Consumer Sentiment is at a record low.

I love being optimistic.  I’ve found myself actively avoiding the things that make people negative on social media (mostly politics) and trying to find the light-side of what it means to be connected, which to me basically means using my social media for sports and memes.  Am I making a positive change or bettering myself with this usage?  Absolutely not.  But I’m impatient and if the bad is going to continue to drag on, and I am enough of a realist to know that fact, then what other choice do I have?  That is an important part of all of this, is while I can try my best to avoid my interactions with the bad, it doesn’t do anything to actually make it go away.  Therefore, having the right level of acceptance with all of this is key.

Inflation may have "peaked", but it is still quite high. The question now is where "normal" inflation settles.

If we go back to the seemingly positive headline about inflation slowing, a lot of you would like to point out that it doesn’t mean inflation has gone away.  It doesn’t mean that a lot of us still won’t be struggling with expensive gas and buying the things we need to survive.  You can’t simply ignore it or tell yourself that you won’t let inflation affect you when it’s a very real and active force in your quality of life. When we are told by a Fed official that we need to calm down about an upcoming recession, we know that just smiling and going about our lives won’t make the recession hit any less hard or make it go away.  Saying to have patience throughout an entire recession is a very easy thing to say when the alternative of a recession would be so much more preferable to us.

But part of having patience about the future is being prepared about our expectations.  So, while last week showed gains in the stock market, and it would be easy to point the arrow in an upward trajectory looking at the very recent trends, what we are seeing from the economic data is that things still aren’t good and we should continue to have the right expectations about how much time all of this recovery will truly take.

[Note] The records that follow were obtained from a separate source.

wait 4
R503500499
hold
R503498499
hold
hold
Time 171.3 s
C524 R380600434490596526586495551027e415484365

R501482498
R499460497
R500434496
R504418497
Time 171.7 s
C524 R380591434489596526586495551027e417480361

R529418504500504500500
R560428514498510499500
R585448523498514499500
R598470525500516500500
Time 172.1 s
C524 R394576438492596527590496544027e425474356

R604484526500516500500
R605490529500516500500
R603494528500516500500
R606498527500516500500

There were no changes in our investment models last week, which means they are not being sucked into the big gains we saw in stocks. For a deeper dive into why you need to be careful with weeks like last week, see our recent “Bear Market Tips” post:

Bear Market Tips - Market Musings
The media has declared stocks are in a bear market. What does that mean? Shouldwe be worried? What should you do if this is a bear market? How is SEMpositioned for a bear market? Watch the short video below for answers to all ofthese questions and more.

Jeff's Walk through the Charts

Last Friday stocks blew past the Fed meeting levels. Despite this enthusiasm, there are many levels of resistance levels above. These levels were set by people who bought the "dip" and then lost a big chunk of money. As they come back to "break even" they often cash out, which creates renewed downward pressure on stocks. This is what makes bear market rallies so dangerous.

Bond yields have dropped since the Fed meeting (after they signaled they are maybe going to be serious about fighting inflation - something bond traders have been concerned about for the past 6 months.)

At the end of May we saw a surge of money into bonds, which sparked a sharp rally. As we approach month end it will be interesting to see if more money flows to bonds or if that was a one-time attempt to catch the bottom. The recent rally in the bond market has not been met with an increase in volume (a negative sign).
Every bond category except short-term bonds is in a downtrend.

Subjectively, the 2000-2002 Bear Market has a lot of similarities to what we are facing now. Note the huge bear market rallies we saw before the worst was finally over. Also note, the Fed cut interest rates by 6% and we still had a bear market.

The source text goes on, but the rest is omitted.